What do you need to do to raise your cyber resilience?
All types of organisations, from global companies to small and midsize businesses, use technology to do business and therefore face some level of cyber risk. You only need to reflect on the recent experiences of Medibank and Optus in Australia to see why cyber insurance is critical (although Medibank, an insurance company, did admit subsequently it did not have cyber insurance).
With the changing tone of Government cybersecurity policy in Australia, it is clear that the ability to compensate customers following breach if a lax cybersecurity approach is identified, will likely become a requirement.
And with notifiable breaches on the rise across all types of businesses in Australia - 497 in the second half of 2022 alone and an increased rate of 26% more than the first half of 2022, no organisation is immune to the threat of a breach.
As technology becomes more complex and sophisticated, so do the threats. This is why organisations are increasingly turning to cyber insurance to manage and mitigate their risk.
Cyber insurance security requirements are getting tighter
Insurance companies are tired of paying out for breaches that could have been prevented and incidents that could have been contained. They recognise there are a lot of vulnerabilities for businesses, and in collaboration with vendors and service providers, are mandating best-of-breed security tools that can offer meaningful risk mitigation.
For example, multi-factor authentication (MFA) has gone from a nice-to-have to a critical requirement, with businesses unlikely to be eligible for cyber insurance coverage without it. Then we started to see insurers mandate detection and response tools such as Endpoint Detection Response (EDR) and Managed Detection Response (MDR).
Now, with the understanding that breaches are inevitable, insurers are also starting to mandate Zero Trust Segmentation (ZTS) – a technology that divides enterprise networks, data centres, and cloud environments. Our endpoint estates into multiple segments or subnets with Zero Trust principles governing movement between zones. Unlike prevention and detection technologies, ZTS stops the spread of breaches by shutting
down pathways for lateral movement and only allowing wanted and necessary communication.

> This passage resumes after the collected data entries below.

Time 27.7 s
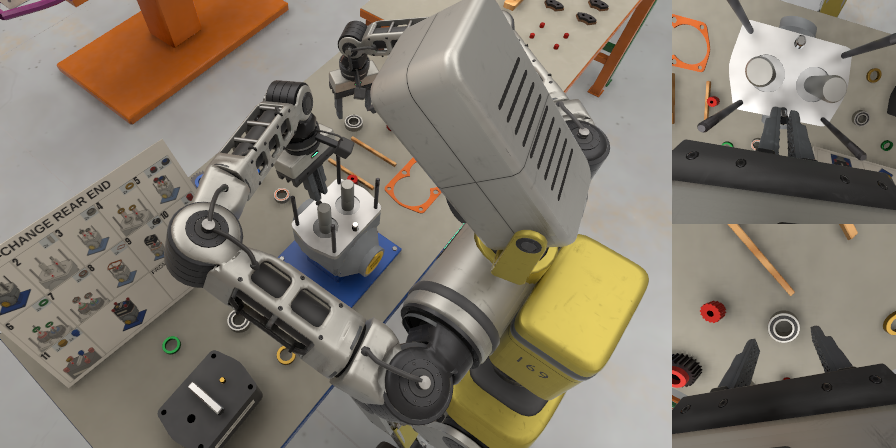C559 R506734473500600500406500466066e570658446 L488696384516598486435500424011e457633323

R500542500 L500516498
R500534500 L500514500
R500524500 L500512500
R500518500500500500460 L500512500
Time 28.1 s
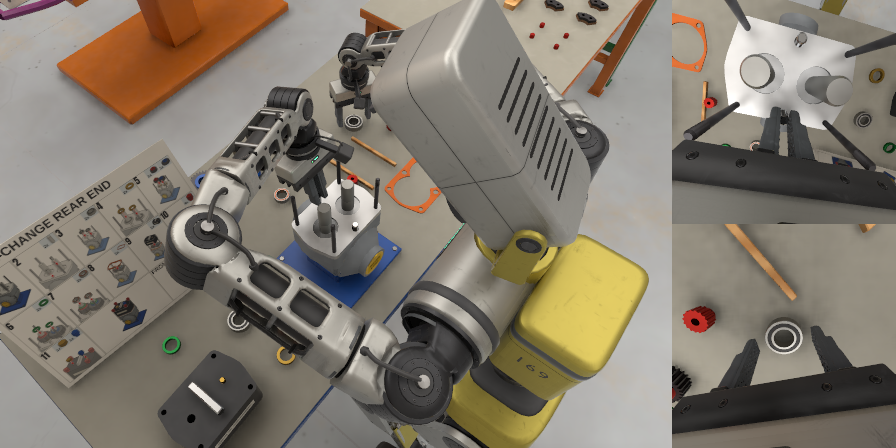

Why businesses need Zero Trust Segmentation
When you look at the total cost of most breaches — outside of DFIR (Digital Forensics and Incident Response) and paying the ransom itself — the most expensive part is recovery.
The reason we're seeing insurance companies and regulators push for segmentation, even downmarket into small and midsize businesses, is because preventing an attack from spreading to just a few devices instead of all of them decreases the cost of recovery dramatically. That's why you see updated underwriting packages from carriers where segmentation is now required for critical assets or endpoints (which are typically the starting point of many breaches).

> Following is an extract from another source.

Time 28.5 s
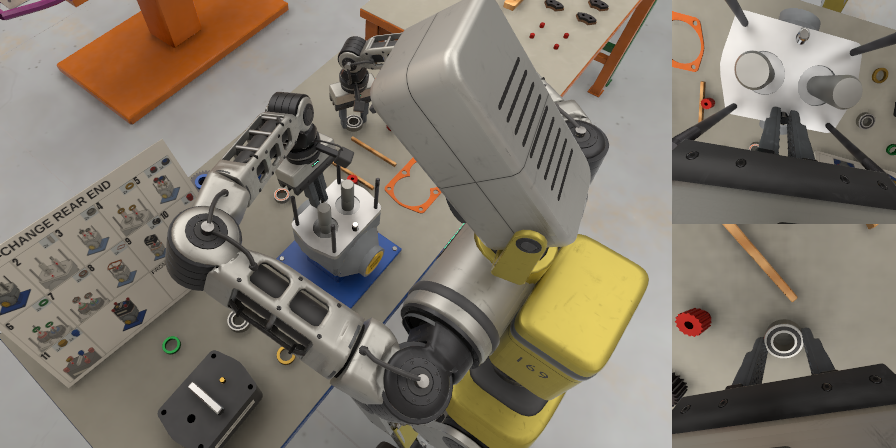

Fortunately, recovery costs can be controlled in a major way if you are doing ZTS and preventing breach spread. A recent attack emulation performed by Bishop Fox found that ZTS not only stopped attacks more quickly and improved detection time – it prevented the attacker from breaking out of the initial compromise point; thus, the damage to the company was greatly reduced, and recovery from the attack was
much faster.
ZTS doesn't rely on detection like other tools, and if traffic can't reach your critical assets, it can't infect them, no matter what attack technique is used.
The future of insurance includes security tools and service providers
Cyber threats are showing no signs of slowing down. Long-term, we can expect to see insurance companies acting more like regulators. They will continue to get stricter in the disclosure requirements and what companies must have in their security stack.
The future of cyber insurance is a tight-knit collaboration that combines security vendors, service providers, and insurance companies. Trusted service providers can help alert IT leaders to develop good security hygiene proactively and equip organisations with a security stack that makes a meaningful impact.
ZTS is proactive security that reduces cyber insurance costs
Cyber insurance should be a key piece of your risk strategy, but it can't be the only piece. For example, if you own property, would you only buy fire insurance, not smoke alarms and fire mitigation controls? Hopefully not — but even if you did, you would expect to pay a higher premium, given that you haven't deployed controls that reduce your fire risk. So, when should ZTS become a part of your organisation's security strategy?
If you already have MFA and EDR/MDR products, then ZTS should be your next priority — if it hasn't been mandated already. Not only will you be ahead of the curve before your next cyber insurance policy renewal, but you will be able to strengthen your existing detection tools' effectiveness by lessening their dwell time weakness while also significantly increasing your response capabilities.